Libra Memecoin Creators Face Class-Action Lawsuit Over $100M Fraud
The Supreme Court of New York is preparing to review a significant class-action lawsuit alleging widespread deception and financial manipulation surrounding the launch of the LIBRA token, a cryptocurrency promoted by Argentine President Javier Milei. Filed by Burwick Law on behalf of numerous investors, the lawsuit accuses Kelsier Ventures, KIP Protocol, and Meteora of orchestrating a fraudulent scheme that resulted in over $100 million being siphoned from one-sided liquidity pools. The core of the allegations centers on the firms’ utilization of a predatory liquidity model, designed to artificially inflate the LIBRA token’s value, allowing insiders to capitalize while unsuspecting investors absorbed the resulting losses. This alleged manipulation culminated in a catastrophic 94% market value crash within hours of the token’s initial launch, as detailed in the March 17 filing shared by Burwick Law on the social media platform X.
The lawsuit paints a detailed picture of a deliberate strategy employed by the defendants. According to Burwick Law, KIP Protocol and Meteora, positioned as crypto infrastructure and launchpad firms, deliberately withheld approximately 85% of the total LIBRA tokens at the time of release. This action combined with the undisclosed nature of the truly complex liquidity structures further deprived investors of vital information needed to make informed decisions. The firms’ tactic, Burwick Law asserts, represents a fundamental breach of trust and an abuse of investor confidence. The aim was to generate a rapid influx of capital, artificially boosting the price and drawing in a larger user base before ultimately extracting profits.
Data released by blockchain research firm Nansen provides compelling corroboration to the claims made by Burwick Law. Analysis of over 15,430 of the largest Libra wallets reveals a deeply concerning trend: a staggering 86% of these wallets sold at a loss, totaling a staggering $251 million in losses. Only a comparatively small number, approximately 2,101 wallets, achieved profitability, realizing a combined $180 million in profit. This stark statistic underscores the substantial financial damage inflicted upon investors who entered the LIBRA token market based on the inflated valuations promoted by the defendants.
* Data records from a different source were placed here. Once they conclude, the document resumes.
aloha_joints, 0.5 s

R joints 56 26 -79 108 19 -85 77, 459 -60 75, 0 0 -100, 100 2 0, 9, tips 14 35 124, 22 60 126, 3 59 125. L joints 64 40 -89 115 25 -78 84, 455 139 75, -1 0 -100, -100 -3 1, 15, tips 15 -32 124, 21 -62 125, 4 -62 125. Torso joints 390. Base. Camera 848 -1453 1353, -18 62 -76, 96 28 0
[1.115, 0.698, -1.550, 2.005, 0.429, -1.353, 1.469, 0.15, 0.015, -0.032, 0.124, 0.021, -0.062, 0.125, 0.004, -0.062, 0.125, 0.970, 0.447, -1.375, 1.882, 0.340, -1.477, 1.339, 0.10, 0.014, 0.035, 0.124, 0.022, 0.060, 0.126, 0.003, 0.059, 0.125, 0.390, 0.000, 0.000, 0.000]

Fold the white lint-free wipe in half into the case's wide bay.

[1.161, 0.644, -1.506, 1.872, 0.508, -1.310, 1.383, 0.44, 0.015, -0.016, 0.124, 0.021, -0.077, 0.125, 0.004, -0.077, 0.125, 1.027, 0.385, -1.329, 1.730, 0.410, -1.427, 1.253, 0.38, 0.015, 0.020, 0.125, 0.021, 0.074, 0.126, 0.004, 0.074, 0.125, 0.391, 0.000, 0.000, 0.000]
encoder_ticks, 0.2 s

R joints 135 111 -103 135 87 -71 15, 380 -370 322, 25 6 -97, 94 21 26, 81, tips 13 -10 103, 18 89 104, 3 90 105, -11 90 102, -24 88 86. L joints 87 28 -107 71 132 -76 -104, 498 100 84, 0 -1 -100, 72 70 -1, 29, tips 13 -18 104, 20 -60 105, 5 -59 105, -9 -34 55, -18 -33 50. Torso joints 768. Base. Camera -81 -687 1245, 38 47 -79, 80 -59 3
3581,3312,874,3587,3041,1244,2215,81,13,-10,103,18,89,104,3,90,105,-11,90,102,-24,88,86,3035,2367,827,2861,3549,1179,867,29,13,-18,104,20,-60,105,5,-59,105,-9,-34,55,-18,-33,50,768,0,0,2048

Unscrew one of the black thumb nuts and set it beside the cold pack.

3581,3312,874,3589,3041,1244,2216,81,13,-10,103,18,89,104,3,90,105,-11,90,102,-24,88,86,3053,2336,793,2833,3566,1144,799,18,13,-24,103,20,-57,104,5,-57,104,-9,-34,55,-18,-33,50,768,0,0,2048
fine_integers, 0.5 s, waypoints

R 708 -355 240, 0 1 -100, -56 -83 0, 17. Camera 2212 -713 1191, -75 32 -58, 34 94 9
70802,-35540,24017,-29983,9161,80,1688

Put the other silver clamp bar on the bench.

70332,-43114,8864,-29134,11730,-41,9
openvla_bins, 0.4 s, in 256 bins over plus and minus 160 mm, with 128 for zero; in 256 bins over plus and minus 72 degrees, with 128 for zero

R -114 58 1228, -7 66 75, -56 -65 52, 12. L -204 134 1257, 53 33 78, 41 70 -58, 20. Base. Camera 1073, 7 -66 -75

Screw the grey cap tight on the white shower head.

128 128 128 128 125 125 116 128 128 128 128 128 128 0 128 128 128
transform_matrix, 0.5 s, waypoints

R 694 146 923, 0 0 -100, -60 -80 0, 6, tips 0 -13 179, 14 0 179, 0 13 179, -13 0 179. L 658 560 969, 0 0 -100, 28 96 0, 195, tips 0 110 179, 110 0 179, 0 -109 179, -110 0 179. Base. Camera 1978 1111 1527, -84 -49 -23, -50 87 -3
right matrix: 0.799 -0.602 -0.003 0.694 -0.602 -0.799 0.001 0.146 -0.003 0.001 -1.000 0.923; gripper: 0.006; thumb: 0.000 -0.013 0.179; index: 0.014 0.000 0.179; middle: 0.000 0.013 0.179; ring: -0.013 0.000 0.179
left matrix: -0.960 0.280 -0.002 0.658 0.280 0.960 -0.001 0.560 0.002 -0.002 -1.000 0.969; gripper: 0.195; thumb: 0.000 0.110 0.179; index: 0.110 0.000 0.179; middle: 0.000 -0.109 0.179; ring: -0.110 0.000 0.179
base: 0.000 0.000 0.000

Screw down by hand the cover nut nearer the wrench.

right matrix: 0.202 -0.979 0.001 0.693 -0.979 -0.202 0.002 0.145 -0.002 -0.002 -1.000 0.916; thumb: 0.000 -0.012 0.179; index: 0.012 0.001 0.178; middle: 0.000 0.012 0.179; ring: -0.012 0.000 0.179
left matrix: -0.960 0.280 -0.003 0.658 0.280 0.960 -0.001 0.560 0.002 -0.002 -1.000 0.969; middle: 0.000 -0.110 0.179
Adding another layer to the controversy is the involvement of Kelsier Ventures, the venture capital firm behind the LIBRA token, and its CEO, Hayden Davis. The lawsuit claims that Kelsier Ventures and Davis were among the largest beneficiaries of the token launch, allegedly netting around $100 million. Davis, currently facing a potential Interpol red notice following a request from an Argentine lawyer, recently stated on February 17th that he did not directly own the tokens and had no intention of selling them. This denial, alongside the allegations of deception and manipulation, further complicates the legal proceedings.
The situation extends beyond the financial implications for investors; it also touches upon the political landscape in Argentina. President Javier Milei, who initially promoted the LIBRA token as an economic initiative, has since distanced himself from the memecoin, arguing he merely “spread the word” about it, in response to the fraud lawsuits filed against him. The opposition party in Argentina has called for Milei’s impeachment, although their efforts have, thus far, yielded limited success. The ongoing legal battle and political fallout surrounding the LIBRA token incident have raised serious questions about regulatory oversight within the cryptocurrency industry and the potential for misleading promotions.
Cointelegraph contacted KIP Protocol and Meteora for comment but received no immediate response. The case highlights the potential risks associated with innovative financial technologies and the importance of robust due diligence for investors. The Supreme Court’s review will undoubtedly have significant ramifications for the crypto industry and could set a precedent regarding accountability in the launch and marketing of digital assets.